Bu oyunların geniş bir coğrafya ile ilgisi var. Dünün emperyalistleri bu günün küreselcileri ; sömürü düzenini, yarattıkları algı ile istedikleri gibi genişletmek ve sürdürmek istiyor.
Uzak ve yakın çevremiz ile ülkemizde cereyan eden olayların ana sebebi bu olayları kurgulayanların menfaat savaşıdır.
Tunus’ta, Mısır’da ve diğer ülkelerde devrilen ile yerine gelen farklı isimlerde olsa devam eden aynı sistemdir. Libya, Bahreyn, Yemen, İran ve nihayetinde Irak’ta meydana gelen olaylar aynı amaca yöneliktir. ABD’nin yeni Ankara Büyükelçisi Ricciardone ile AKP’liler arasındaki atışma toplumda yükselen ABD karşıtlığını azaltmak için yapılan yeni bir kayıkçı kavgasıdır.
Burada önemli olan, kurgulanan olayların sıradan bir insana ve ortalama insan topluluklarına anlatılış şekli ile yaratılan algıdır. Böylelikle insanlar olaylara daha insancıl olarak yaklaşmaktadır.
Şu an bizim gözümüzde Mübarek eli kanlı bir diktatör, yerine gelen ise demokrasi havarisi bir Mısırlıdır.
Ülkemizde de, medya ve sözüm ona aydınlar eliyle, gelişen olaylarla ilgili bir algı yaratılmakta ve halkın zihni bu yolla kontrol altına alınmaktadır.
Türk halkı, iç ve dış olaylara, kontrol altına alınmış zihninin imkan verdiği ölçüde bakabilmektedir.
Türkiye’nin son yıllarda yaşadığı sorunlara baktığınızda bunların başlıcalarının; YÖK, başörtüsü, müslüman cumhurbaşkanı seçimi, HSYK, Anayasa Mahkemesi, Ergenekon ve Balyoz davaları, Anayasa referandumu, AB, PKK ve kürt açılımı, sıfır sorunlu dış politika gibi konular olduğunu görürsünüz.
Bu ve bunlara benzer tüm konularda, suni olarak yaratılan algı nedeniyle zihni kontrol altına alınmış Türk halkı, kendi menfaatlerini koruma yönünde göstermesi gereken refleksleri gösterememiştir.

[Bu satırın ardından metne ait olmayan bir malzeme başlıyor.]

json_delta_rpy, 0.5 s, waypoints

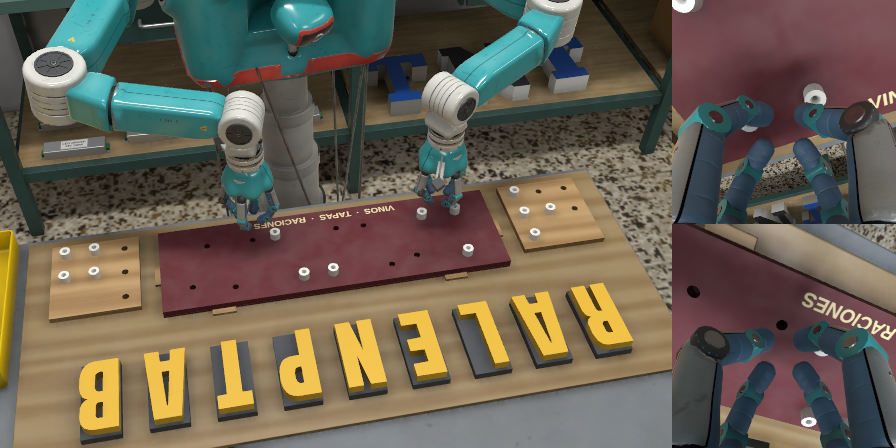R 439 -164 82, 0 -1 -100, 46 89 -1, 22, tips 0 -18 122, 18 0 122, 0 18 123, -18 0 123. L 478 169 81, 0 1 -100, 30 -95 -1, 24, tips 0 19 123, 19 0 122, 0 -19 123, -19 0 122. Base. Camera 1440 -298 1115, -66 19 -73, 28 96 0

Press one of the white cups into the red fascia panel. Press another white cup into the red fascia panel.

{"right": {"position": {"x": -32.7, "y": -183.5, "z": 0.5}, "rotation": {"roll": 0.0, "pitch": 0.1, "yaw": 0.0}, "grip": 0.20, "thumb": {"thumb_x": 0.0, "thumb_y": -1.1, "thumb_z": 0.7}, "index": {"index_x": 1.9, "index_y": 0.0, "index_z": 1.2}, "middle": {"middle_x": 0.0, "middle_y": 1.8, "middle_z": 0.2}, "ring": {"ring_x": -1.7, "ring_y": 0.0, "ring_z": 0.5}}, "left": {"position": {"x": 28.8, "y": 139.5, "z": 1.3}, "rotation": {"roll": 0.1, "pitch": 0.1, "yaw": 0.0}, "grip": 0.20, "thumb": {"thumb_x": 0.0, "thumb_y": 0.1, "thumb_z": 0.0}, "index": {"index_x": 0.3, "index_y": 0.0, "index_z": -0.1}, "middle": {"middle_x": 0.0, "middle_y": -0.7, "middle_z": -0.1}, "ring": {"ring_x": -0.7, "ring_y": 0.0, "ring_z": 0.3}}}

Buraya kadar her şey normaldir. Bir takım güçlerin Türk milleti ve Türkiye üzerinde planları ve emelleri olabilir. Bunu doğal karşılamak lazım. Ancak sizde millet olarak varlığınıza yönelmiş bu çalışmaları bertaraf etmek için tedbir almanız gerekir. İşte bu noktada sıkıntı vardır.

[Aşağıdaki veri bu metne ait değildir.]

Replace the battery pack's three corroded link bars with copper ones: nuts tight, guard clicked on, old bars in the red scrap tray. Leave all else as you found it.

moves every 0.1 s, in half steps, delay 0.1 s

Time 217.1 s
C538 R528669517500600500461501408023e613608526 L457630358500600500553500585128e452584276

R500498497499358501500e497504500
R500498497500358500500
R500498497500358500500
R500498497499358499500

Türk milleti kendisine yönelik tehditleri, bırakın savuşturmayı bunları tartışamaz hatta konuşamaz durumdadır.
Oysaki; Türk milleti tarihi günler yaşamaktadır. Sapla saman, at izi ile it izi birbirine karışmıştır.
Bunun en büyük sebebi toplumun her katmanında bilerek veya bilmeyerek ihanet çukuruna saplanmış insanların varlığıdır.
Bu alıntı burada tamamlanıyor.